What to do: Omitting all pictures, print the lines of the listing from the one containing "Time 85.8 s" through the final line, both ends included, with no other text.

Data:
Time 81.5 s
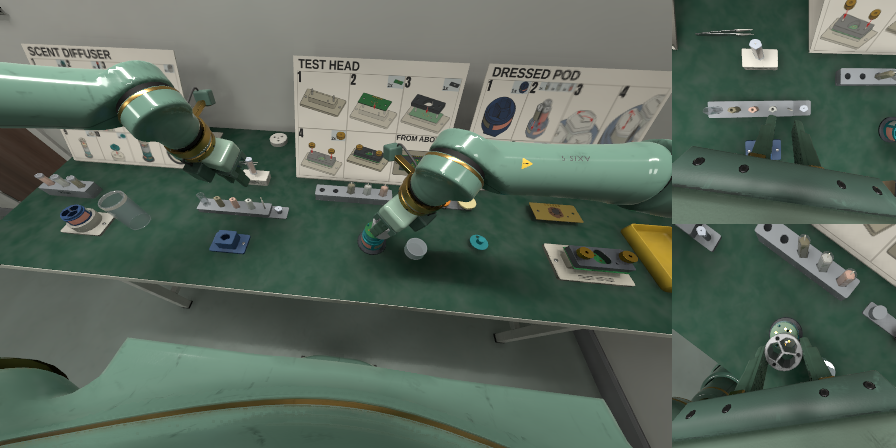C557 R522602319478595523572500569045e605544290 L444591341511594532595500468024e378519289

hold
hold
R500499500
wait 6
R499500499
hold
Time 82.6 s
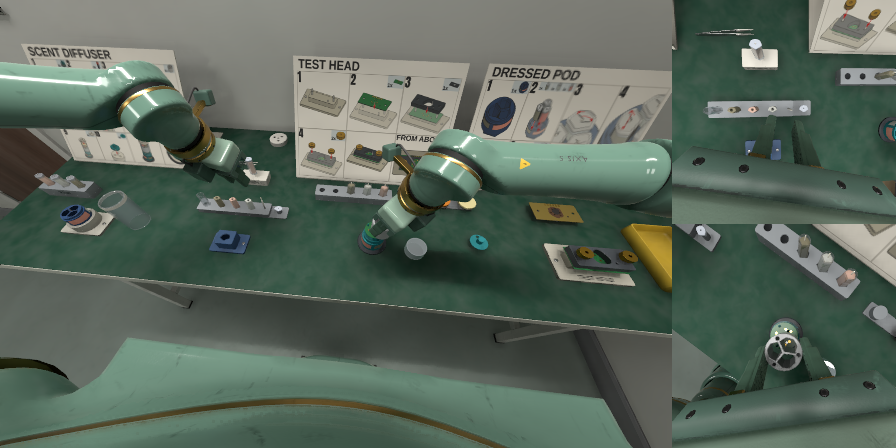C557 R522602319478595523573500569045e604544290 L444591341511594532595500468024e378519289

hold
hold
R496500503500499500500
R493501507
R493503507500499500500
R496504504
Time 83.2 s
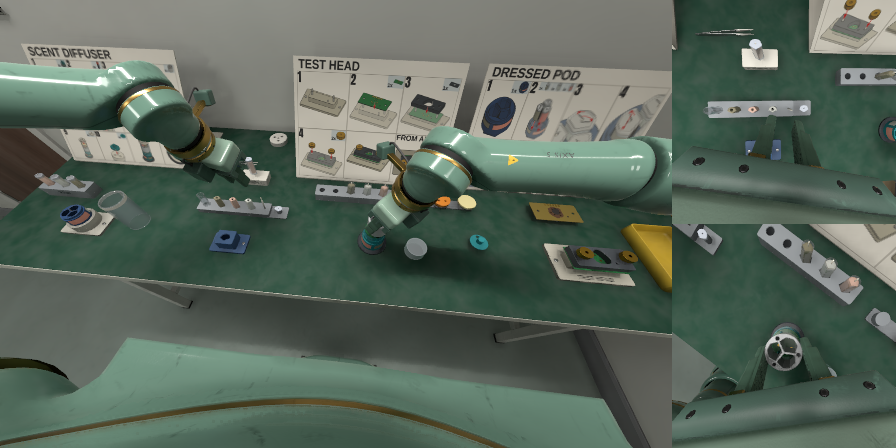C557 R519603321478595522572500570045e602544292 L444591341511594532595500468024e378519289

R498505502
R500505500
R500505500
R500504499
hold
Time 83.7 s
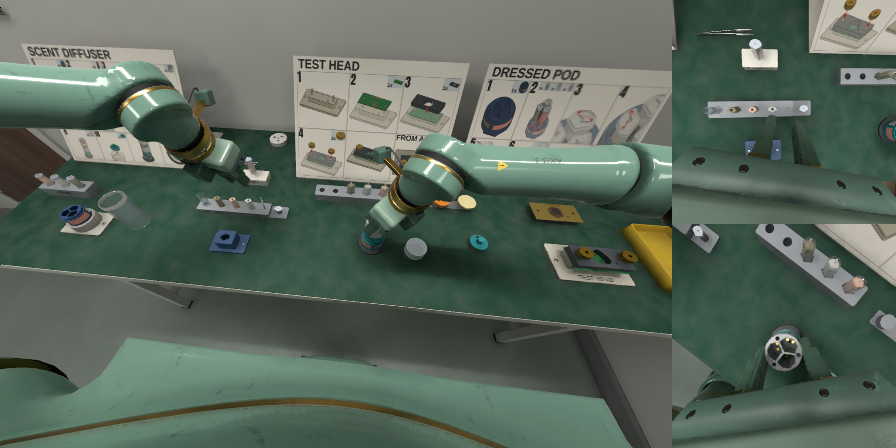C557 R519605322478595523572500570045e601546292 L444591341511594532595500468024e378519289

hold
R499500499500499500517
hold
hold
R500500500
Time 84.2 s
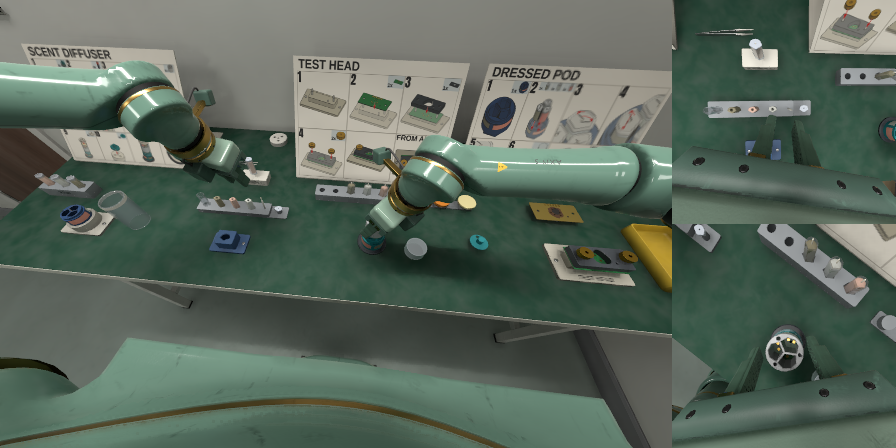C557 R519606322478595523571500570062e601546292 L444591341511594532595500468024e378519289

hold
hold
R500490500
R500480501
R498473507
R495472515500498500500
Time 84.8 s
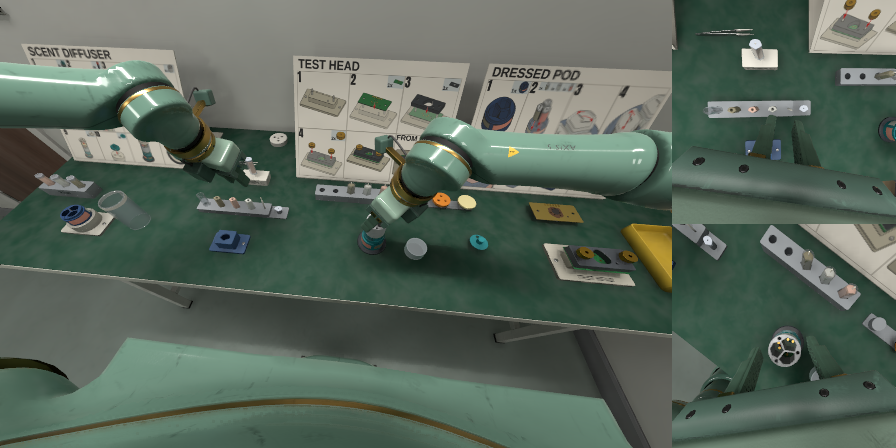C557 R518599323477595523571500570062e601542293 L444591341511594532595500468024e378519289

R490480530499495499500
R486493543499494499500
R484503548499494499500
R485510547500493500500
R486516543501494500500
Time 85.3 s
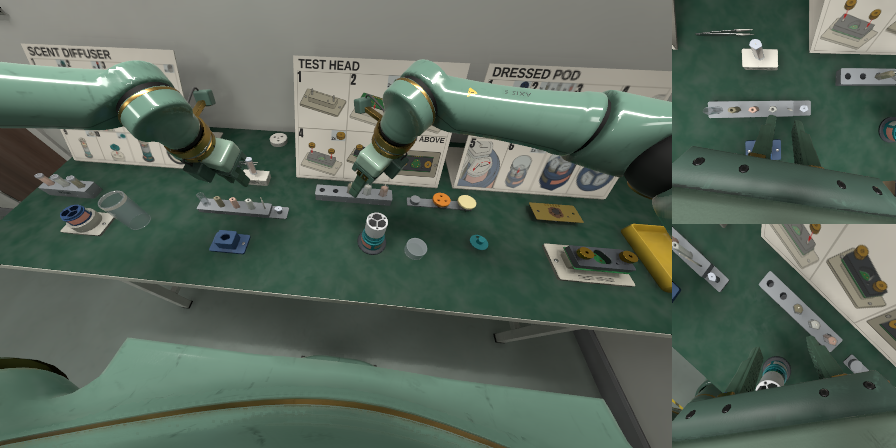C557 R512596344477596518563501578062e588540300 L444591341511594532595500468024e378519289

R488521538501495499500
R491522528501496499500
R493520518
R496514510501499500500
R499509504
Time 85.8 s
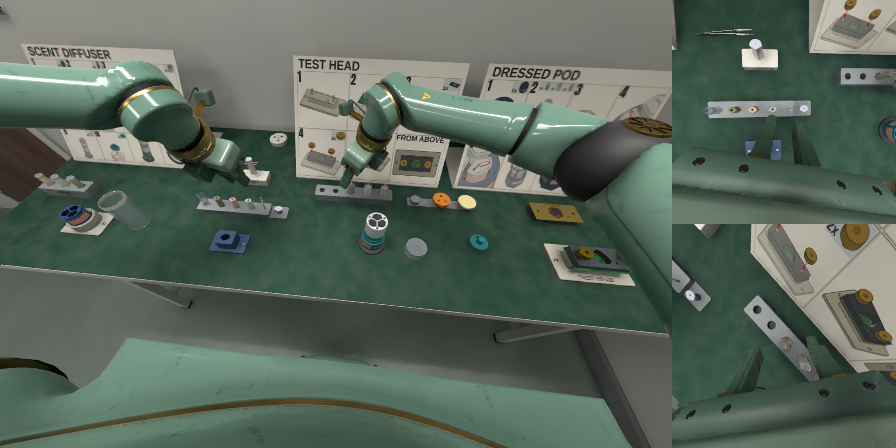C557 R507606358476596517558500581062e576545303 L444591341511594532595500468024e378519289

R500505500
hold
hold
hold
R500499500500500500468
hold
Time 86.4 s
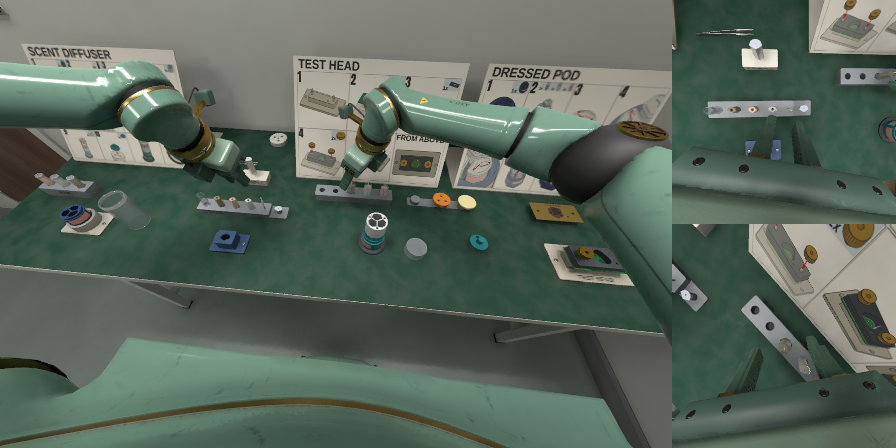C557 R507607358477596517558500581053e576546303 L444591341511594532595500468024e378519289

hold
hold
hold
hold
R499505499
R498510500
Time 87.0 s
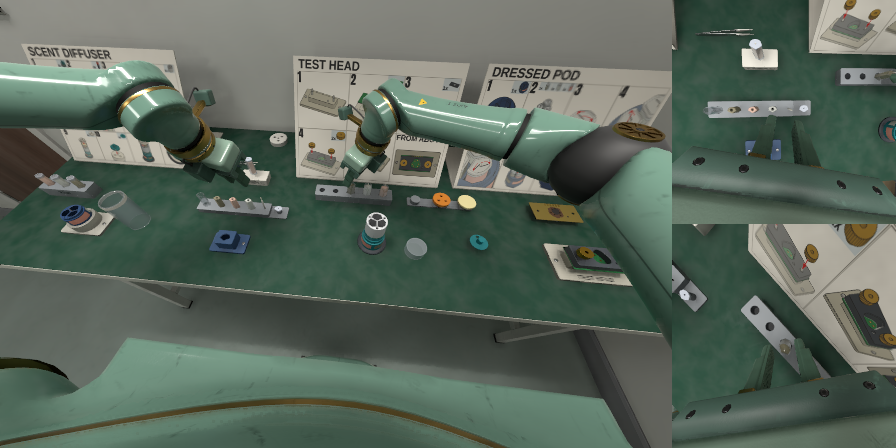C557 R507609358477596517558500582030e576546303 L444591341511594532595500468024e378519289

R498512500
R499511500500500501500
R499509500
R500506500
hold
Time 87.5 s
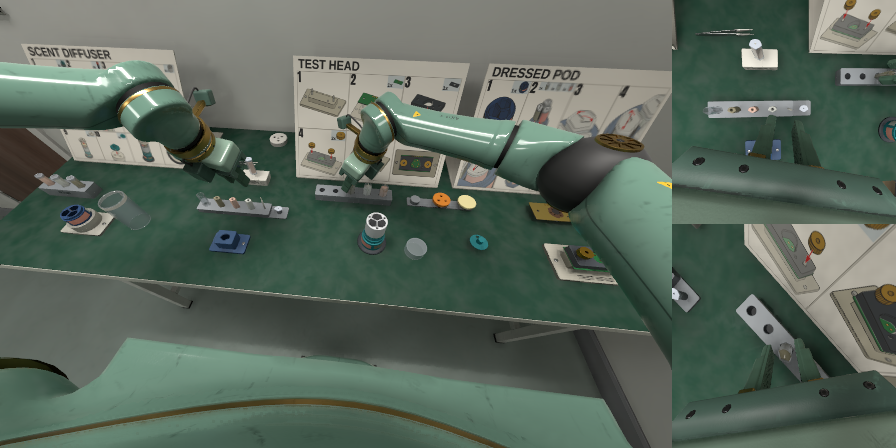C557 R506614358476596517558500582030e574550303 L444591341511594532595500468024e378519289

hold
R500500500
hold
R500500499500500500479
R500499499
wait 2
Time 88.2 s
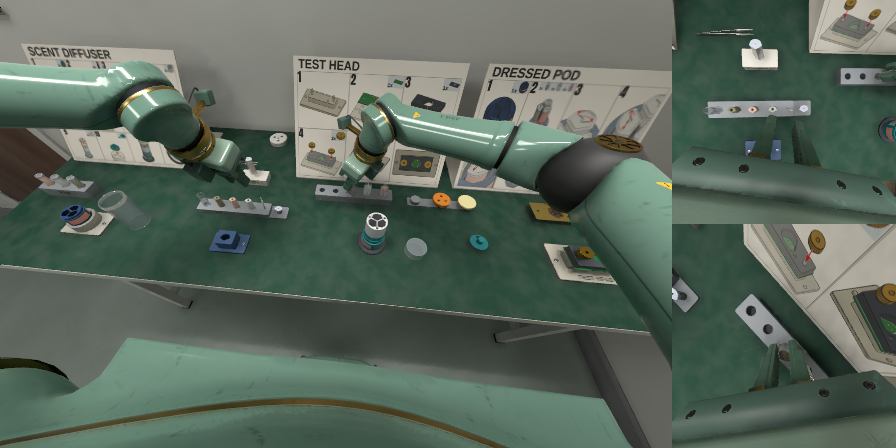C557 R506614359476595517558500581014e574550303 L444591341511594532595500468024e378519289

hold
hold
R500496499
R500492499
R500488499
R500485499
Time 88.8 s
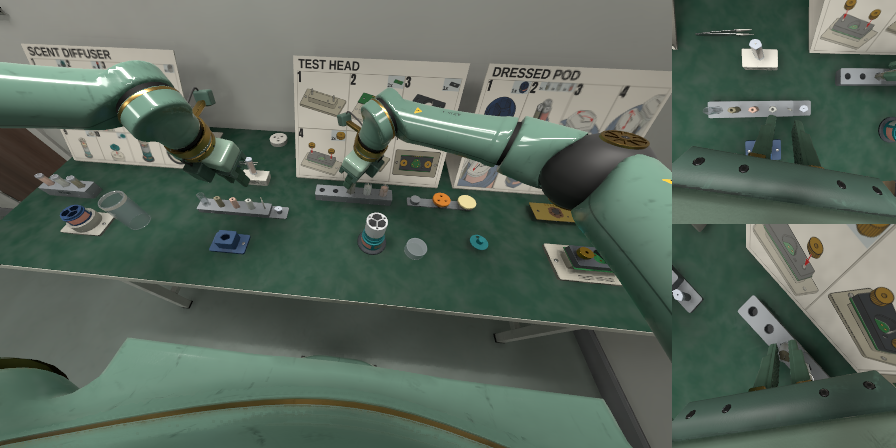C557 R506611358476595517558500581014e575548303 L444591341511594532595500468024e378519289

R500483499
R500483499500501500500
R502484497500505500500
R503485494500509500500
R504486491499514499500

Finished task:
Time 85.8 s
C557 R507606358476596517558500581062e576545303 L444591341511594532595500468024e378519289

R500505500
hold
hold
hold
R500499500500500500468
hold
Time 86.4 s
C557 R507607358477596517558500581053e576546303 L444591341511594532595500468024e378519289

hold
hold
hold
hold
R499505499
R498510500
Time 87.0 s
C557 R507609358477596517558500582030e576546303 L444591341511594532595500468024e378519289

R498512500
R499511500500500501500
R499509500
R500506500
hold
Time 87.5 s
C557 R506614358476596517558500582030e574550303 L444591341511594532595500468024e378519289

hold
R500500500
hold
R500500499500500500479
R500499499
wait 2
Time 88.2 s
C557 R506614359476595517558500581014e574550303 L444591341511594532595500468024e378519289

hold
hold
R500496499
R500492499
R500488499
R500485499
Time 88.8 s
C557 R506611358476595517558500581014e575548303 L444591341511594532595500468024e378519289

R500483499
R500483499500501500500
R502484497500505500500
R503485494500509500500
R504486491499514499500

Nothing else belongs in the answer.